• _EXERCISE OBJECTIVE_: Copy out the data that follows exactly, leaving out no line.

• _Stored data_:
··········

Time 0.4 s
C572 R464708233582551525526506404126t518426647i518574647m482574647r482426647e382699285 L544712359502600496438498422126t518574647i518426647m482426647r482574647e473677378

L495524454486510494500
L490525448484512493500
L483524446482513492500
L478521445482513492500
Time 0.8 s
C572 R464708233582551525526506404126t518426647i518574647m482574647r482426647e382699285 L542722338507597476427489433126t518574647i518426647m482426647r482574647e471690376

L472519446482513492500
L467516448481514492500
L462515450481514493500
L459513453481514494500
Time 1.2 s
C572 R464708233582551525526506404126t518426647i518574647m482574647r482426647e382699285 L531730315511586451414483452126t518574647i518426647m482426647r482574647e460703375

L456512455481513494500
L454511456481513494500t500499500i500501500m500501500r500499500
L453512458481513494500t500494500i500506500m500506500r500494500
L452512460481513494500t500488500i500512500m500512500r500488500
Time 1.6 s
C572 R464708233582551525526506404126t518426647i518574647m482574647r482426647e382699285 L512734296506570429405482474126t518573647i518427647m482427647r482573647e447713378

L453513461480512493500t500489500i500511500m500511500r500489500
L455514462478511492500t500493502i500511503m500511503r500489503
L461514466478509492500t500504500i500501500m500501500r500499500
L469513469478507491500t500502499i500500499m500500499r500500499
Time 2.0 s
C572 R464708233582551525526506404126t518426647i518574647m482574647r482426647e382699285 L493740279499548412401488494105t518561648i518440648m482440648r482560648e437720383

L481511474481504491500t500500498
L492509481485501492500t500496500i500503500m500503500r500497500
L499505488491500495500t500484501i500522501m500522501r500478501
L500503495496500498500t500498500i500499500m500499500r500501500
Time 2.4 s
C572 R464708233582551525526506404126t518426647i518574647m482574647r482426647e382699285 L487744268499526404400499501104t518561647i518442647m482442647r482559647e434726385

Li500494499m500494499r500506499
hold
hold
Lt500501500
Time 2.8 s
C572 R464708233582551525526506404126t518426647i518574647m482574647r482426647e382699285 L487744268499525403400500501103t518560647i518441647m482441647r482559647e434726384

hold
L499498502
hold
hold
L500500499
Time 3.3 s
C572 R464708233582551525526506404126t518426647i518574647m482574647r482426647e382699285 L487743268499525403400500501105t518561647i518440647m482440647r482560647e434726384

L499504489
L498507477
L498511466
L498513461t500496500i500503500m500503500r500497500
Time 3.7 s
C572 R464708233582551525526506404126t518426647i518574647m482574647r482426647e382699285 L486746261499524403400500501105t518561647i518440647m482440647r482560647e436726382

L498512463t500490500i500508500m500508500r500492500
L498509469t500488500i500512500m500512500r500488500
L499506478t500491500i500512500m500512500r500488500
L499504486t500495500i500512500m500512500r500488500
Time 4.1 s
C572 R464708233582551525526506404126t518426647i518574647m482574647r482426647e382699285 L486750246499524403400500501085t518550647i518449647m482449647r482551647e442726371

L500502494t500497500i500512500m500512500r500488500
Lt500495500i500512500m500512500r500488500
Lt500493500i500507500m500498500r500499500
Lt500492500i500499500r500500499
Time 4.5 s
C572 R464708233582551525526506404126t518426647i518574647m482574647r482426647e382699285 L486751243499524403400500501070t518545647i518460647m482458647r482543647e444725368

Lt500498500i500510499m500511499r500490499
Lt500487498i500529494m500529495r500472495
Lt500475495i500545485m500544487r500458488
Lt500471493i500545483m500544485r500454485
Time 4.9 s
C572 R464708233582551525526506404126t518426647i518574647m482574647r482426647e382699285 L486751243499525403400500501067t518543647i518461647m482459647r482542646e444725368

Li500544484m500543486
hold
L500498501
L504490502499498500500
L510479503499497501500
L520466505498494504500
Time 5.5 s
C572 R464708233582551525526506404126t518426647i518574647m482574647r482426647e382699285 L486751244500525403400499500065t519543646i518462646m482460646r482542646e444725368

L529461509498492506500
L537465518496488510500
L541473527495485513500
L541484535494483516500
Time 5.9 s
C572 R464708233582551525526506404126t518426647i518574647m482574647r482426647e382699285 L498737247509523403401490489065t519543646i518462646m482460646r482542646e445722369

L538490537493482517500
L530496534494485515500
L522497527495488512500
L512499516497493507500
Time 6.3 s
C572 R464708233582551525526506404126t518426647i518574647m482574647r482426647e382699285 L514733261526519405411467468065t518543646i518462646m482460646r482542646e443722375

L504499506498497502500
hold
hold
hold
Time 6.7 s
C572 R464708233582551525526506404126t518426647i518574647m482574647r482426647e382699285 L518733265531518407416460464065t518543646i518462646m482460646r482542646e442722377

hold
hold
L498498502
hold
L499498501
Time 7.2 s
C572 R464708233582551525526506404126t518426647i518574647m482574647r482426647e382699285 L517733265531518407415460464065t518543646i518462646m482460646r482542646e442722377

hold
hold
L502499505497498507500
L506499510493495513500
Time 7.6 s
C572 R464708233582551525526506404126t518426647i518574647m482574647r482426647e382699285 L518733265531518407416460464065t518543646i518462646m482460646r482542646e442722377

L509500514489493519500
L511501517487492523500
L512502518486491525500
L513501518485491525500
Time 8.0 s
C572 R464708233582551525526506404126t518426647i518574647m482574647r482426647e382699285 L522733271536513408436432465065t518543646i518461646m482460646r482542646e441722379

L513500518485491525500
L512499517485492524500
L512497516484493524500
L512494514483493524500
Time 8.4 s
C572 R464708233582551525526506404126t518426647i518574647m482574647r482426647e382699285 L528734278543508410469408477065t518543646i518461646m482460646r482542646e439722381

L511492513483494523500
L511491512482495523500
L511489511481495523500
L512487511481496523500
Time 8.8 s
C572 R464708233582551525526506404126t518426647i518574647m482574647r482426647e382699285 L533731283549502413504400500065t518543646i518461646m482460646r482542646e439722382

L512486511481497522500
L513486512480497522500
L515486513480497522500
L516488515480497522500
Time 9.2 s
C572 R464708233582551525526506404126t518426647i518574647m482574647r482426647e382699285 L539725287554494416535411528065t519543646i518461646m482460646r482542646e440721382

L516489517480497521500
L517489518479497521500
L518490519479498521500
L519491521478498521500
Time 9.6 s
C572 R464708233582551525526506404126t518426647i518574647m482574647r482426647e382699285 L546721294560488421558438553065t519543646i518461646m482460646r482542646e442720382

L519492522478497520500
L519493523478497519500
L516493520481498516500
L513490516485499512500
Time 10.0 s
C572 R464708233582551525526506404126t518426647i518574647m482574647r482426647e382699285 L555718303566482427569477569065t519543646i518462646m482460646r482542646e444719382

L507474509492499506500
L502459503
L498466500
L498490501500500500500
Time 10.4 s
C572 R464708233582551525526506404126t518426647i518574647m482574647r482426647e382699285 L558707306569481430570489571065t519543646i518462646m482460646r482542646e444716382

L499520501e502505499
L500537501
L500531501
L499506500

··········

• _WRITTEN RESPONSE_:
Time 0.4 s
C572 R464708233582551525526506404126t518426647i518574647m482574647r482426647e382699285 L544712359502600496438498422126t518574647i518426647m482426647r482574647e473677378

L495524454486510494500
L490525448484512493500
L483524446482513492500
L478521445482513492500
Time 0.8 s
C572 R464708233582551525526506404126t518426647i518574647m482574647r482426647e382699285 L542722338507597476427489433126t518574647i518426647m482426647r482574647e471690376

L472519446482513492500
L467516448481514492500
L462515450481514493500
L459513453481514494500
Time 1.2 s
C572 R464708233582551525526506404126t518426647i518574647m482574647r482426647e382699285 L531730315511586451414483452126t518574647i518426647m482426647r482574647e460703375

L456512455481513494500
L454511456481513494500t500499500i500501500m500501500r500499500
L453512458481513494500t500494500i500506500m500506500r500494500
L452512460481513494500t500488500i500512500m500512500r500488500
Time 1.6 s
C572 R464708233582551525526506404126t518426647i518574647m482574647r482426647e382699285 L512734296506570429405482474126t518573647i518427647m482427647r482573647e447713378

L453513461480512493500t500489500i500511500m500511500r500489500
L455514462478511492500t500493502i500511503m500511503r500489503
L461514466478509492500t500504500i500501500m500501500r500499500
L469513469478507491500t500502499i500500499m500500499r500500499
Time 2.0 s
C572 R464708233582551525526506404126t518426647i518574647m482574647r482426647e382699285 L493740279499548412401488494105t518561648i518440648m482440648r482560648e437720383

L481511474481504491500t500500498
L492509481485501492500t500496500i500503500m500503500r500497500
L499505488491500495500t500484501i500522501m500522501r500478501
L500503495496500498500t500498500i500499500m500499500r500501500
Time 2.4 s
C572 R464708233582551525526506404126t518426647i518574647m482574647r482426647e382699285 L487744268499526404400499501104t518561647i518442647m482442647r482559647e434726385

Li500494499m500494499r500506499
hold
hold
Lt500501500
Time 2.8 s
C572 R464708233582551525526506404126t518426647i518574647m482574647r482426647e382699285 L487744268499525403400500501103t518560647i518441647m482441647r482559647e434726384

hold
L499498502
hold
hold
L500500499
Time 3.3 s
C572 R464708233582551525526506404126t518426647i518574647m482574647r482426647e382699285 L487743268499525403400500501105t518561647i518440647m482440647r482560647e434726384

L499504489
L498507477
L498511466
L498513461t500496500i500503500m500503500r500497500
Time 3.7 s
C572 R464708233582551525526506404126t518426647i518574647m482574647r482426647e382699285 L486746261499524403400500501105t518561647i518440647m482440647r482560647e436726382

L498512463t500490500i500508500m500508500r500492500
L498509469t500488500i500512500m500512500r500488500
L499506478t500491500i500512500m500512500r500488500
L499504486t500495500i500512500m500512500r500488500
Time 4.1 s
C572 R464708233582551525526506404126t518426647i518574647m482574647r482426647e382699285 L486750246499524403400500501085t518550647i518449647m482449647r482551647e442726371

L500502494t500497500i500512500m500512500r500488500
Lt500495500i500512500m500512500r500488500
Lt500493500i500507500m500498500r500499500
Lt500492500i500499500r500500499
Time 4.5 s
C572 R464708233582551525526506404126t518426647i518574647m482574647r482426647e382699285 L486751243499524403400500501070t518545647i518460647m482458647r482543647e444725368

Lt500498500i500510499m500511499r500490499
Lt500487498i500529494m500529495r500472495
Lt500475495i500545485m500544487r500458488
Lt500471493i500545483m500544485r500454485
Time 4.9 s
C572 R464708233582551525526506404126t518426647i518574647m482574647r482426647e382699285 L486751243499525403400500501067t518543647i518461647m482459647r482542646e444725368

Li500544484m500543486
hold
L500498501
L504490502499498500500
L510479503499497501500
L520466505498494504500
Time 5.5 s
C572 R464708233582551525526506404126t518426647i518574647m482574647r482426647e382699285 L486751244500525403400499500065t519543646i518462646m482460646r482542646e444725368

L529461509498492506500
L537465518496488510500
L541473527495485513500
L541484535494483516500
Time 5.9 s
C572 R464708233582551525526506404126t518426647i518574647m482574647r482426647e382699285 L498737247509523403401490489065t519543646i518462646m482460646r482542646e445722369

L538490537493482517500
L530496534494485515500
L522497527495488512500
L512499516497493507500
Time 6.3 s
C572 R464708233582551525526506404126t518426647i518574647m482574647r482426647e382699285 L514733261526519405411467468065t518543646i518462646m482460646r482542646e443722375

L504499506498497502500
hold
hold
hold
Time 6.7 s
C572 R464708233582551525526506404126t518426647i518574647m482574647r482426647e382699285 L518733265531518407416460464065t518543646i518462646m482460646r482542646e442722377

hold
hold
L498498502
hold
L499498501
Time 7.2 s
C572 R464708233582551525526506404126t518426647i518574647m482574647r482426647e382699285 L517733265531518407415460464065t518543646i518462646m482460646r482542646e442722377

hold
hold
L502499505497498507500
L506499510493495513500
Time 7.6 s
C572 R464708233582551525526506404126t518426647i518574647m482574647r482426647e382699285 L518733265531518407416460464065t518543646i518462646m482460646r482542646e442722377

L509500514489493519500
L511501517487492523500
L512502518486491525500
L513501518485491525500
Time 8.0 s
C572 R464708233582551525526506404126t518426647i518574647m482574647r482426647e382699285 L522733271536513408436432465065t518543646i518461646m482460646r482542646e441722379

L513500518485491525500
L512499517485492524500
L512497516484493524500
L512494514483493524500
Time 8.4 s
C572 R464708233582551525526506404126t518426647i518574647m482574647r482426647e382699285 L528734278543508410469408477065t518543646i518461646m482460646r482542646e439722381

L511492513483494523500
L511491512482495523500
L511489511481495523500
L512487511481496523500
Time 8.8 s
C572 R464708233582551525526506404126t518426647i518574647m482574647r482426647e382699285 L533731283549502413504400500065t518543646i518461646m482460646r482542646e439722382

L512486511481497522500
L513486512480497522500
L515486513480497522500
L516488515480497522500
Time 9.2 s
C572 R464708233582551525526506404126t518426647i518574647m482574647r482426647e382699285 L539725287554494416535411528065t519543646i518461646m482460646r482542646e440721382

L516489517480497521500
L517489518479497521500
L518490519479498521500
L519491521478498521500
Time 9.6 s
C572 R464708233582551525526506404126t518426647i518574647m482574647r482426647e382699285 L546721294560488421558438553065t519543646i518461646m482460646r482542646e442720382

L519492522478497520500
L519493523478497519500
L516493520481498516500
L513490516485499512500
Time 10.0 s
C572 R464708233582551525526506404126t518426647i518574647m482574647r482426647e382699285 L555718303566482427569477569065t519543646i518462646m482460646r482542646e444719382

L507474509492499506500
L502459503
L498466500
L498490501500500500500
Time 10.4 s
C572 R464708233582551525526506404126t518426647i518574647m482574647r482426647e382699285 L558707306569481430570489571065t519543646i518462646m482460646r482542646e444716382

L499520501e502505499
L500537501
L500531501
L499506500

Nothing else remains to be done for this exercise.